Specifically, the deepest feature from the current propagation serves as a query to perform cross-attention with historical features in the memory bank. This produces enhanced features fused with long-term context, which are then written back to the memory bank. This attention is only performed on the deepest semantic layer to capture category-level information while controlling computational costs.

Loss & Training¶

The model uses SegFormer-B2 as the unified backbone. LiFR-Seg is trained end-to-end using OhemCrossEntropy loss to mitigate class imbalance.

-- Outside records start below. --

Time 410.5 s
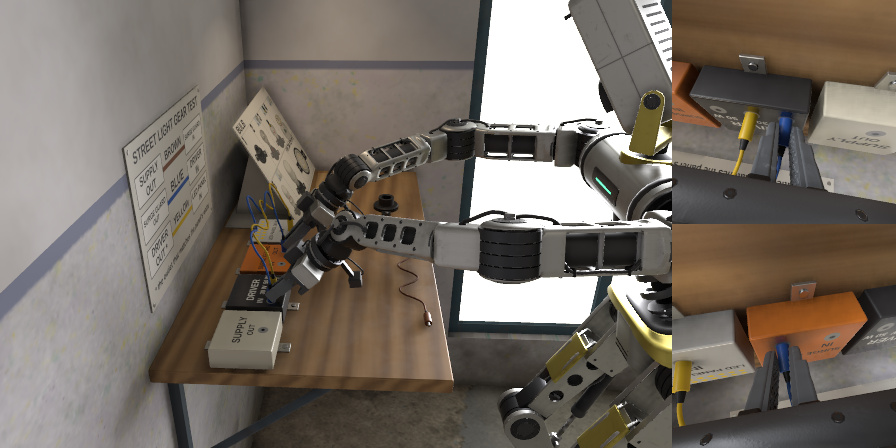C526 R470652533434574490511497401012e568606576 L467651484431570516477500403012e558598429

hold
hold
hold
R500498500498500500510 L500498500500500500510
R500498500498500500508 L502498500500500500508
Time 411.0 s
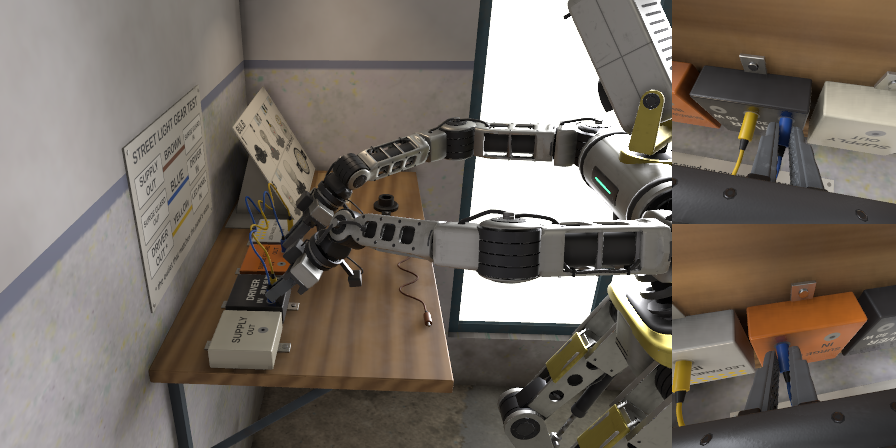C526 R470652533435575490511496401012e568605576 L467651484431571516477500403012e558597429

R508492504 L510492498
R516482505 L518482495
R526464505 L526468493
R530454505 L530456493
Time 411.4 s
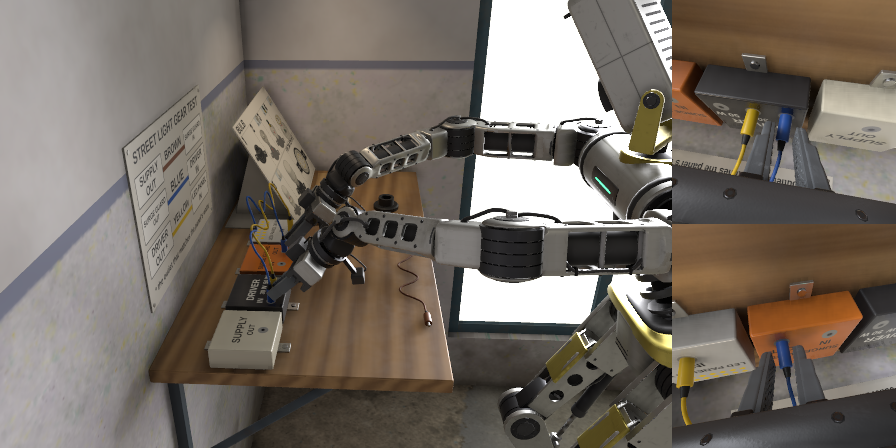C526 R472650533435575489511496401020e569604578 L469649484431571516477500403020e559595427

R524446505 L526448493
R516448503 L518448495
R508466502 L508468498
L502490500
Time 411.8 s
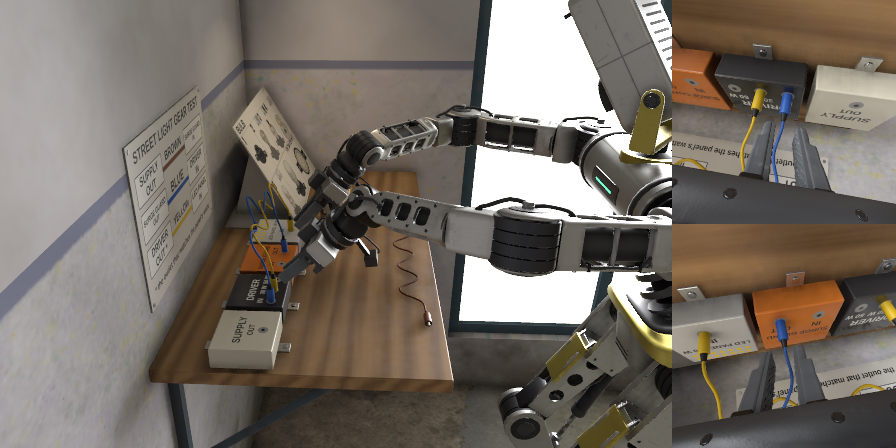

Since ground truth labels are only available at discrete RGB frame times \(t+\Delta t\), the model propagates \(F_t\) to an intermediate \(t+\delta t\), and then uses a second warp to push features to \(t+\Delta t\) for supervision against \(Seg_{t+\Delta t}\). During inference, there is no such restriction; the model can output a segmentation for any target time given the corresponding event segment.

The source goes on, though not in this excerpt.